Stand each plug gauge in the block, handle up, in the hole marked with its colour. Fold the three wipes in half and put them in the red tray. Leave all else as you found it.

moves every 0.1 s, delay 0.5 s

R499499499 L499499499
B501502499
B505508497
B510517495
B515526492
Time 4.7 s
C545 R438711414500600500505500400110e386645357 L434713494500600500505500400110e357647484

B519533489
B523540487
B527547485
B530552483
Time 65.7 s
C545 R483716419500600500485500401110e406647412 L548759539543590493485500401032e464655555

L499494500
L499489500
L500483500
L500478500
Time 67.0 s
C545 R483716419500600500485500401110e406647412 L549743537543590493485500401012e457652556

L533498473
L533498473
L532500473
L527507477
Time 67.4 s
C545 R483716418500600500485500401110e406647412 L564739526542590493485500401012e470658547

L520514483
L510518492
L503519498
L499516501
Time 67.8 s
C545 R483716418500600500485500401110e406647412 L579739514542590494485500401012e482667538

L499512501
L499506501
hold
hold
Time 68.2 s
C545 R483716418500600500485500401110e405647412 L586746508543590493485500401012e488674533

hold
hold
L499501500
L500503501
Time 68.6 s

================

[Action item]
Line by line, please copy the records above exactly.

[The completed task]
Stand each plug gauge in the block, handle up, in the hole marked with its colour. Fold the three wipes in half and put them in the red tray. Leave all else as you found it.

moves every 0.1 s, delay 0.5 s

R499499499 L499499499
B501502499
B505508497
B510517495
B515526492
Time 4.7 s
C545 R438711414500600500505500400110e386645357 L434713494500600500505500400110e357647484

B519533489
B523540487
B527547485
B530552483
Time 65.7 s
C545 R483716419500600500485500401110e406647412 L548759539543590493485500401032e464655555

L499494500
L499489500
L500483500
L500478500
Time 67.0 s
C545 R483716419500600500485500401110e406647412 L549743537543590493485500401012e457652556

L533498473
L533498473
L532500473
L527507477
Time 67.4 s
C545 R483716418500600500485500401110e406647412 L564739526542590493485500401012e470658547

L520514483
L510518492
L503519498
L499516501
Time 67.8 s
C545 R483716418500600500485500401110e406647412 L579739514542590494485500401012e482667538

L499512501
L499506501
hold
hold
Time 68.2 s
C545 R483716418500600500485500401110e405647412 L586746508543590493485500401012e488674533

hold
hold
L499501500
L500503501
Time 68.6 s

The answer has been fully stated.